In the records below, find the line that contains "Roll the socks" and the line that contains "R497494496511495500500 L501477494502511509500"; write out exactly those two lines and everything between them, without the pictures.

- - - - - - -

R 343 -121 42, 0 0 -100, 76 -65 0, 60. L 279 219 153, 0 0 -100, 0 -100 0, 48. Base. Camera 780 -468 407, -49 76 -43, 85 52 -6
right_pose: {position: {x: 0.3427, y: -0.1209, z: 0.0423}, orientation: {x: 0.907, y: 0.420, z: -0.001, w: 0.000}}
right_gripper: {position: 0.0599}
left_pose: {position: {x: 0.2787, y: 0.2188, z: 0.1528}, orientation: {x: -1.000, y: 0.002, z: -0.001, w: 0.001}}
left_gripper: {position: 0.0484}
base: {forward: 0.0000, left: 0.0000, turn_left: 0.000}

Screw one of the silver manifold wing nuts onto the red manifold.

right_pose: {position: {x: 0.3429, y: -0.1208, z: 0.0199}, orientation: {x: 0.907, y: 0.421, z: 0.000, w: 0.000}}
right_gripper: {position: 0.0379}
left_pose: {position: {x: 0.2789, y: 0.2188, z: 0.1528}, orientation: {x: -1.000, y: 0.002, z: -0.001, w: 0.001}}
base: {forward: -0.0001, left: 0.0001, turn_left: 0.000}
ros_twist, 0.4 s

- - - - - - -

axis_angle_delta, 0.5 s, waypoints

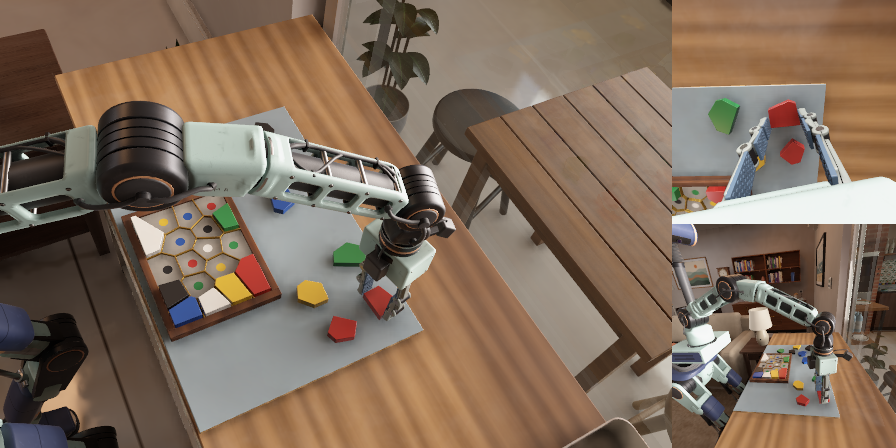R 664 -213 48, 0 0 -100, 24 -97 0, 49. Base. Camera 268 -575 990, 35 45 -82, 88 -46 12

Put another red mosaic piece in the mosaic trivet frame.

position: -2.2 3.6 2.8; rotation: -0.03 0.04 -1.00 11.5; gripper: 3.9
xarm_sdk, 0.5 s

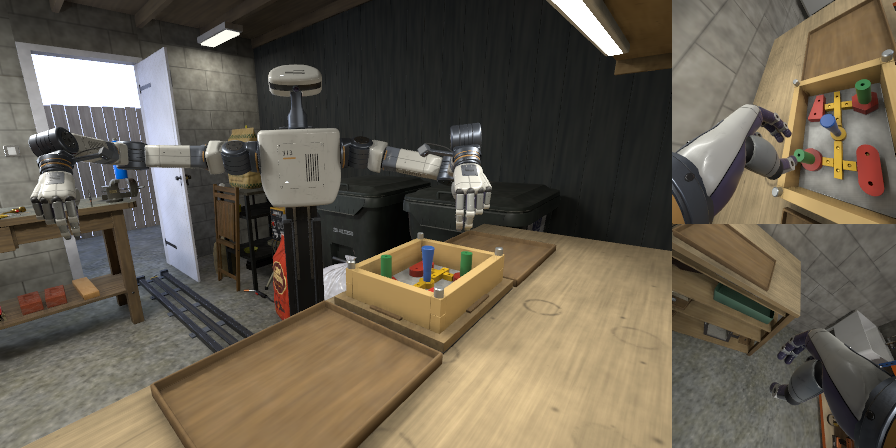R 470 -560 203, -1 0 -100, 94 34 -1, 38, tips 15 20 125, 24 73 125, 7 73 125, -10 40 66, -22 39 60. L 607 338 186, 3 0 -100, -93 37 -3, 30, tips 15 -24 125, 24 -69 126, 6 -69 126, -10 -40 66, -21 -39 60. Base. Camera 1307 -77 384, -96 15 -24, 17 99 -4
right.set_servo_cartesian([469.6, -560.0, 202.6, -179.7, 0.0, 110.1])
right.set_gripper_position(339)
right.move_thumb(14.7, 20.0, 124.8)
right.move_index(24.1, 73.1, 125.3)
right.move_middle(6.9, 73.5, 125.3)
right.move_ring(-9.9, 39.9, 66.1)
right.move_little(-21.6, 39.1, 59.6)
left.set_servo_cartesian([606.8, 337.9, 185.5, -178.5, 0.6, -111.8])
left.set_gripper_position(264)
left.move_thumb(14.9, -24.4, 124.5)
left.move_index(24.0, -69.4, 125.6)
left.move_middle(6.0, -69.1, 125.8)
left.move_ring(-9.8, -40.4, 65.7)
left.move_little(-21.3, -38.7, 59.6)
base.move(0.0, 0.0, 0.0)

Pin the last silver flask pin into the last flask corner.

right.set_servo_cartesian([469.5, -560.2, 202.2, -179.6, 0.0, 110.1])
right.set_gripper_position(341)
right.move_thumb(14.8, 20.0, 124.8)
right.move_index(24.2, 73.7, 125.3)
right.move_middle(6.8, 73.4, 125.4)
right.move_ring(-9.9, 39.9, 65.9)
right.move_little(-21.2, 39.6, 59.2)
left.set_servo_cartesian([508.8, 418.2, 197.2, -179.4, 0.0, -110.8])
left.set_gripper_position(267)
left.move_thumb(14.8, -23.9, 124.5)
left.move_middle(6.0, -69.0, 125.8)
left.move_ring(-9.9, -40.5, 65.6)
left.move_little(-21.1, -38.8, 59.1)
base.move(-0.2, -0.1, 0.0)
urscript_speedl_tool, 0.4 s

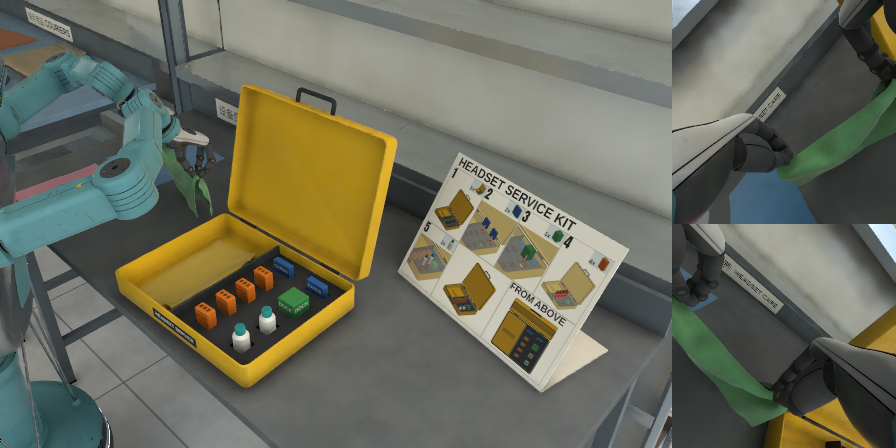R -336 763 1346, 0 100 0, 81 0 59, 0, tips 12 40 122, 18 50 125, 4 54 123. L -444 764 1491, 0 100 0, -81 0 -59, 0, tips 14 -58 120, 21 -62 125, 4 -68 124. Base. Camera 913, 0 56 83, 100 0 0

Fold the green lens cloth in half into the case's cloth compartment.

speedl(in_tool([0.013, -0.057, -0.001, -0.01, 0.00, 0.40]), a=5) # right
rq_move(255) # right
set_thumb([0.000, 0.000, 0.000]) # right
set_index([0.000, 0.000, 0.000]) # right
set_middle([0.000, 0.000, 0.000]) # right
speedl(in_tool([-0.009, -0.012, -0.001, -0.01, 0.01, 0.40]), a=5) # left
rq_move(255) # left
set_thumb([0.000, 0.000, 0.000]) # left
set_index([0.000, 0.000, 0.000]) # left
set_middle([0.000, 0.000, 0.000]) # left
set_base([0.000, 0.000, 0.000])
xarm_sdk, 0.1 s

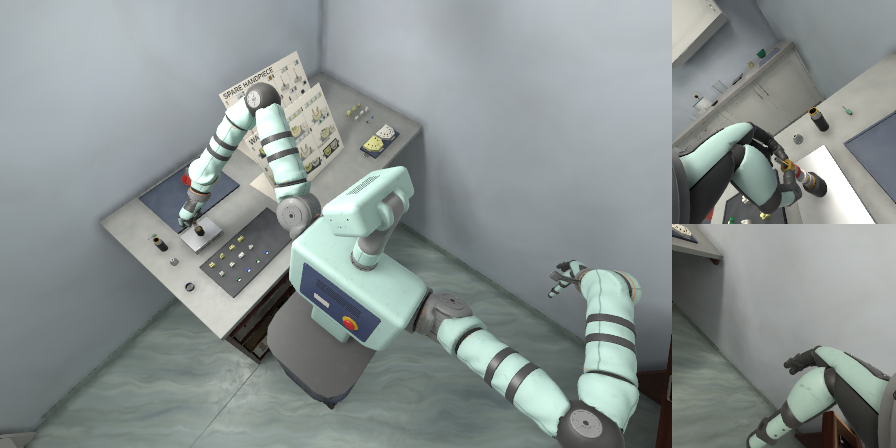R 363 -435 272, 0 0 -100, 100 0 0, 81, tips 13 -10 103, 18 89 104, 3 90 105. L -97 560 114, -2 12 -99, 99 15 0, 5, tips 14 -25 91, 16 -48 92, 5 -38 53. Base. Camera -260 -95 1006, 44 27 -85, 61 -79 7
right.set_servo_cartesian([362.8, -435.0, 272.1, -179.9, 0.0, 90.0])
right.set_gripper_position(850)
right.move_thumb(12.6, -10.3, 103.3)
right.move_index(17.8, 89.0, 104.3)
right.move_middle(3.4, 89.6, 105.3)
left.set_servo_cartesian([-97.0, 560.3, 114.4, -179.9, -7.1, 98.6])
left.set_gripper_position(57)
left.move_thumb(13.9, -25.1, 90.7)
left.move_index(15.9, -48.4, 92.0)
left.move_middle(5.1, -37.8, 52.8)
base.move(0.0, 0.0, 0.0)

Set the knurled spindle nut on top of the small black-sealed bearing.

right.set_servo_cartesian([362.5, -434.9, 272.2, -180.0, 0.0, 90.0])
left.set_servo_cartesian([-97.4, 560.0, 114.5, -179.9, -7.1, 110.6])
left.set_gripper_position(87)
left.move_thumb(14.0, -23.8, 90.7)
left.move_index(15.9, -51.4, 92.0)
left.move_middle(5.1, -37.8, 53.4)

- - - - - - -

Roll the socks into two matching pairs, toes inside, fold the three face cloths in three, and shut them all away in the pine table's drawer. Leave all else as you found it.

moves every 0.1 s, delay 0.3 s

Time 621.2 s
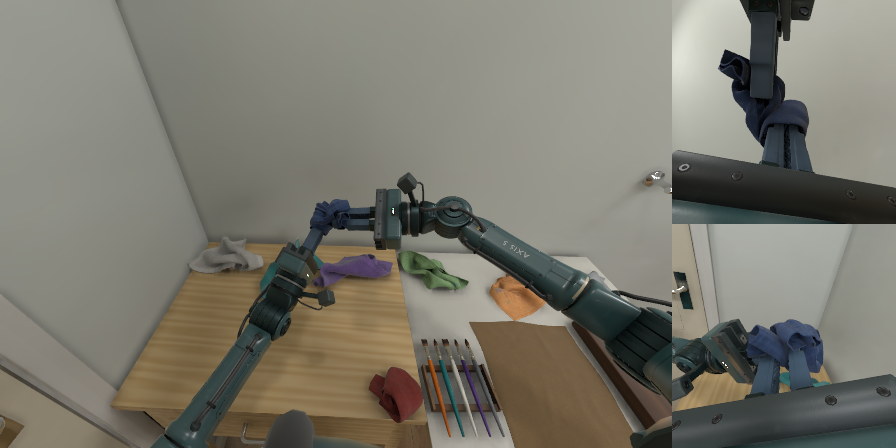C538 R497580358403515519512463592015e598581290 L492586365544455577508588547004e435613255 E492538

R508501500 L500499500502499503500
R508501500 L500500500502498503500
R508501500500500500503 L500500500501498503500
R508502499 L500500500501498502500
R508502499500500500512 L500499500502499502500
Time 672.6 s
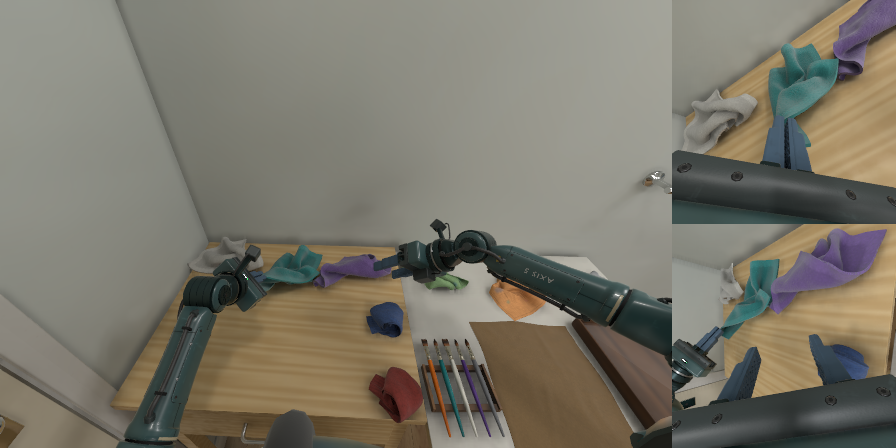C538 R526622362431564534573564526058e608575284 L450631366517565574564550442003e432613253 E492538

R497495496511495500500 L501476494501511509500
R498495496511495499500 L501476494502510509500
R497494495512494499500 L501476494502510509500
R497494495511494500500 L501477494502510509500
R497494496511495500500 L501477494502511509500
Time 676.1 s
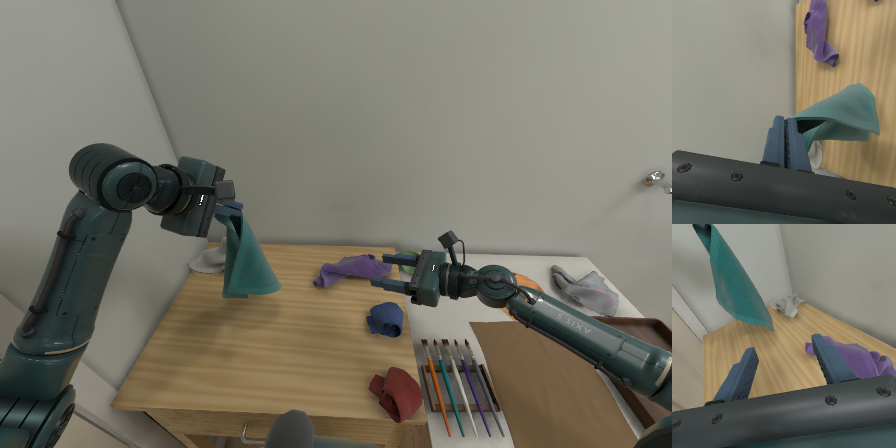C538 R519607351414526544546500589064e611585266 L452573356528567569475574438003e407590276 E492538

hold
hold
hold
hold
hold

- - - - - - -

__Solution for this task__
Roll the socks into two matching pairs, toes inside, fold the three face cloths in three, and shut them all away in the pine table's drawer. Leave all else as you found it.

moves every 0.1 s, delay 0.3 s

Time 621.2 s
C538 R497580358403515519512463592015e598581290 L492586365544455577508588547004e435613255 E492538

R508501500 L500499500502499503500
R508501500 L500500500502498503500
R508501500500500500503 L500500500501498503500
R508502499 L500500500501498502500
R508502499500500500512 L500499500502499502500
Time 672.6 s
C538 R526622362431564534573564526058e608575284 L450631366517565574564550442003e432613253 E492538

R497495496511495500500 L501476494501511509500
R498495496511495499500 L501476494502510509500
R497494495512494499500 L501476494502510509500
R497494495511494500500 L501477494502510509500
R497494496511495500500 L501477494502511509500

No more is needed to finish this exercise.